For massive amounts of “cold data,” enterprise-grade archive discs offer features such as low power consumption, decades-long lifespan, offline anti-hacking (air-gap), and write-once-read-many (WORM). Amid soaring SSD/HDD prices, discs have become a cost-effective B2B backup alternative, prompting some international clients to resume purchases to diversify risk.

Oligopoly benefits explode: Ritek and CMC control global pricing

The revival of optical discs has rapidly translated into corporate profits, thanks to “extreme supply consolidation.” Over the past decade, due to weak demand in the consumer market, companies like India’s MBI and several Chinese manufacturers have exited the market. Currently, about 80-90% of global capacity is concentrated in Taiwan’s Ritek and CMC Magnetics, forming a stable oligopoly.

When demand unexpectedly rebounds and supply tightens, pricing power shifts back to Taiwanese manufacturers:

  • Ritek (2349): Officially announced price hikes since late last year, with over 10% increase in Q1 2026 and expected further 10-20% rise in Q2. As international clients expand procurement, their Taiwan and Vietnam production lines see significantly higher utilization, improving operations.
  • CMC (2323): Confirmed that disc prices are trending upward, with rolling price adjustments based on customer purchase cycles (quarterly, monthly, or project-based), aligning with Ritek’s approach.

Stock prices surge on news, structural transformation draws attention

Market funds quickly seized this rare decade-long industry turnaround. According to CMoney’s intraday report, Ritek (2349) saw strong buying on March 19, hitting the daily limit at NT$14.4; CMC (2323) also surged about 8.64% late in the day, closing at NT$11.95. This indicates active capital rotation driven by the AI spillover effect.
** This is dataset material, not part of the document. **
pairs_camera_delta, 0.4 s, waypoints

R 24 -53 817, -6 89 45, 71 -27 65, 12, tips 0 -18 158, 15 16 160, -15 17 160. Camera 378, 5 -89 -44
Industry analysts point out that this disc price increase is not a short-term fluctuation but a structural demand driven by AI data explosion. While optical discs won’t fully replace SSDs/HDDs, their unique advantages in long-term B2B backup markets have been reestablished. This long-awaited “unexpected spring” could improve gross margins and stabilize cash flow for Taiwan’s two major optical disc players.